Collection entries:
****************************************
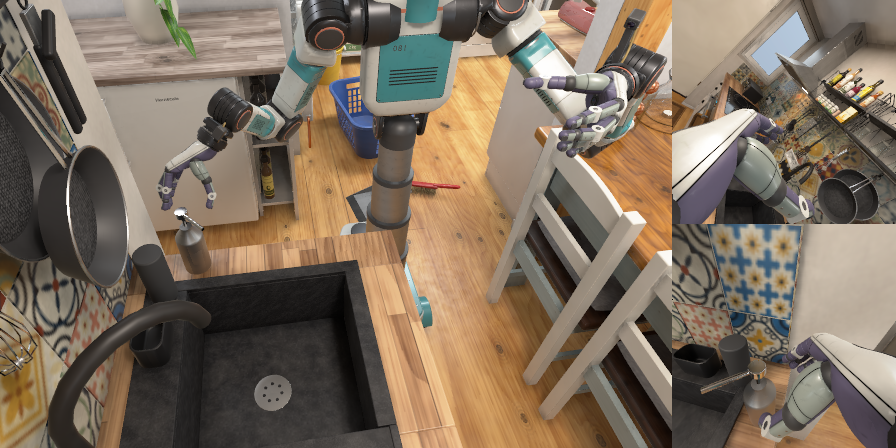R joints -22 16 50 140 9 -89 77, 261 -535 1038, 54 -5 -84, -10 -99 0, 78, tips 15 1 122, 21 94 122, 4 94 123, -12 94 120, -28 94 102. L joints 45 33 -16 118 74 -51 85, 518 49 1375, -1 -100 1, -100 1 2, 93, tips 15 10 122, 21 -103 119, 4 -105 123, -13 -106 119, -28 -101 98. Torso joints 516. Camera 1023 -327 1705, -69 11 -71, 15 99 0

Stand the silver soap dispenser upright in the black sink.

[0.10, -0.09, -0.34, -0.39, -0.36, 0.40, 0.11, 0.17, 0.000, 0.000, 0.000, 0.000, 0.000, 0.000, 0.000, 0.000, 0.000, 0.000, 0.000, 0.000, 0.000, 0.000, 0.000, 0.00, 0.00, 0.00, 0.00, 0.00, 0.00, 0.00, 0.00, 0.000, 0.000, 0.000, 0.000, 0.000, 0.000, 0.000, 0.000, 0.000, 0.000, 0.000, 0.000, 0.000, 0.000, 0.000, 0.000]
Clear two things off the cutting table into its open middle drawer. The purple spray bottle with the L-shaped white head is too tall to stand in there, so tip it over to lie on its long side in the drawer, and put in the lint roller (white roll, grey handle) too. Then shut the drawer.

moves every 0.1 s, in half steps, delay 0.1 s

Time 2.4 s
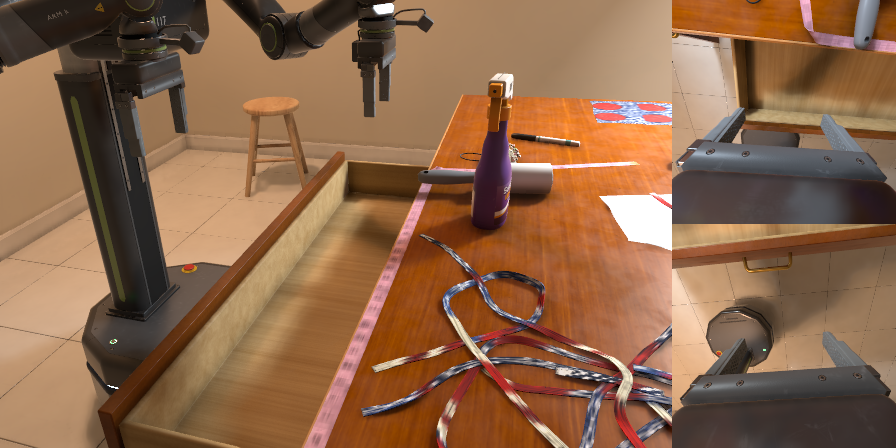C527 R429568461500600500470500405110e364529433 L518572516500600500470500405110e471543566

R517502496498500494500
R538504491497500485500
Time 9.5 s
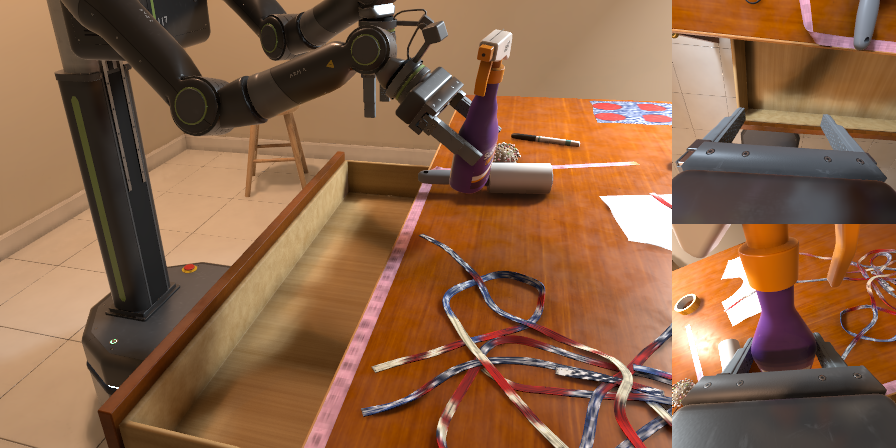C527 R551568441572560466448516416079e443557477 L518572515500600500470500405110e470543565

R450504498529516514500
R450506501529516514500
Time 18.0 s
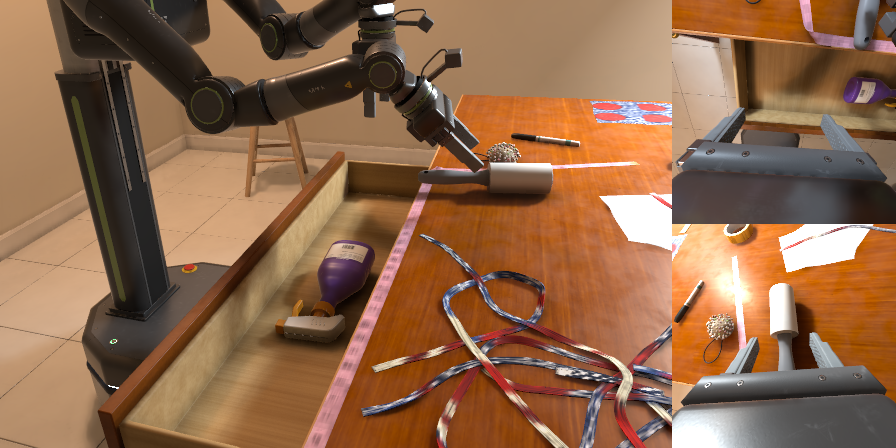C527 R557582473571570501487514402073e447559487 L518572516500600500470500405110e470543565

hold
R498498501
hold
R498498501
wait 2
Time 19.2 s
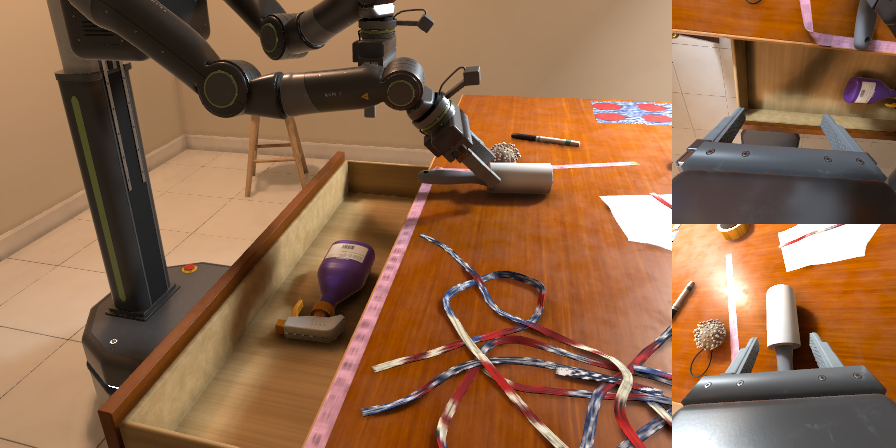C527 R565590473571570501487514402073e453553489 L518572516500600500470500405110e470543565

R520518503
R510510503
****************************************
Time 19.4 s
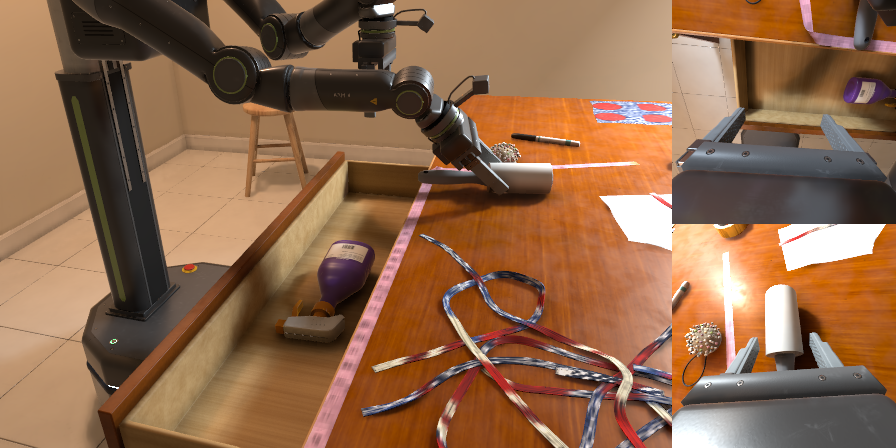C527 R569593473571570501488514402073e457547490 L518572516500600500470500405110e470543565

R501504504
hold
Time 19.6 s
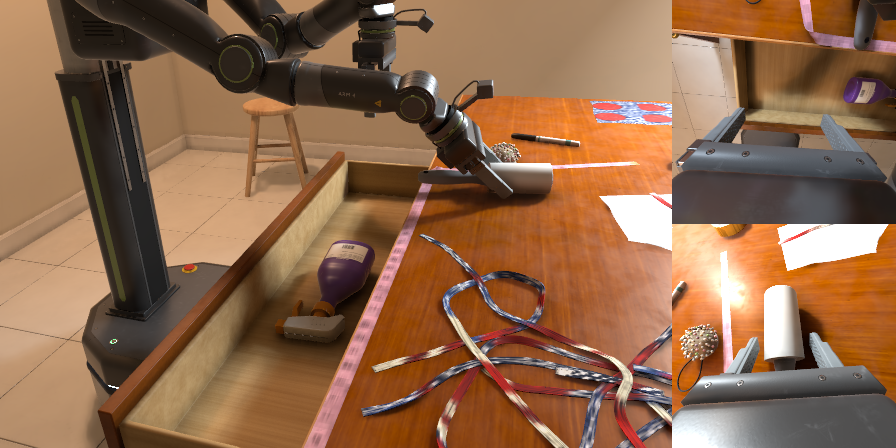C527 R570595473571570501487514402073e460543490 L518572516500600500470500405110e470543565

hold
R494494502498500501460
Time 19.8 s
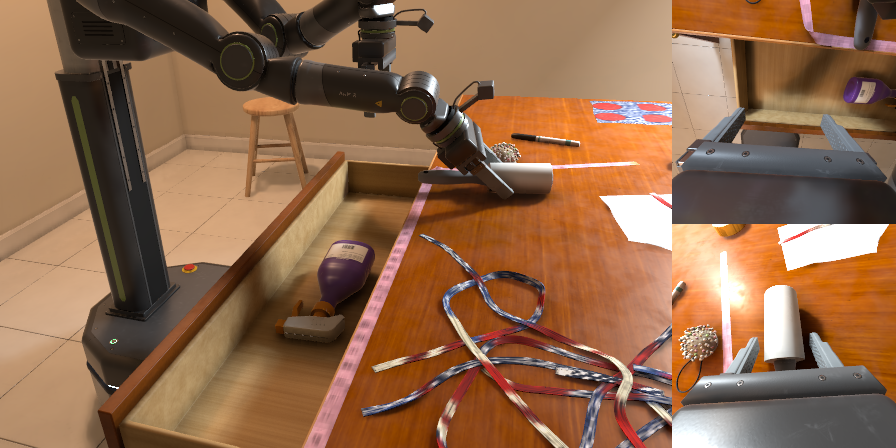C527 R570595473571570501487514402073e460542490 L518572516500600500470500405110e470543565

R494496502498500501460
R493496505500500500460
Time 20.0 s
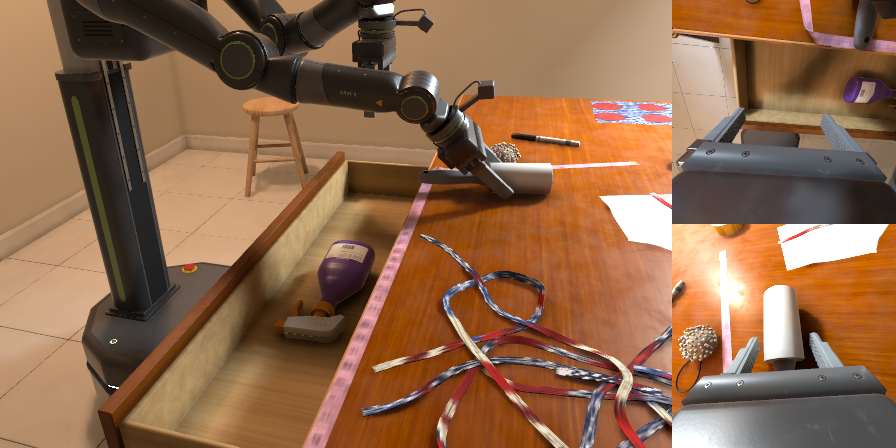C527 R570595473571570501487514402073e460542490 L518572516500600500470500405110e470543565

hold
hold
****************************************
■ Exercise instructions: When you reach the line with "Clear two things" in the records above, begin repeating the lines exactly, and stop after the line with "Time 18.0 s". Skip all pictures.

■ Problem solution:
Clear two things off the cutting table into its open middle drawer. The purple spray bottle with the L-shaped white head is too tall to stand in there, so tip it over to lie on its long side in the drawer, and put in the lint roller (white roll, grey handle) too. Then shut the drawer.

moves every 0.1 s, in half steps, delay 0.1 s

Time 2.4 s
C527 R429568461500600500470500405110e364529433 L518572516500600500470500405110e471543566

R517502496498500494500
R538504491497500485500
Time 9.5 s
C527 R551568441572560466448516416079e443557477 L518572515500600500470500405110e470543565

R450504498529516514500
R450506501529516514500
Time 18.0 s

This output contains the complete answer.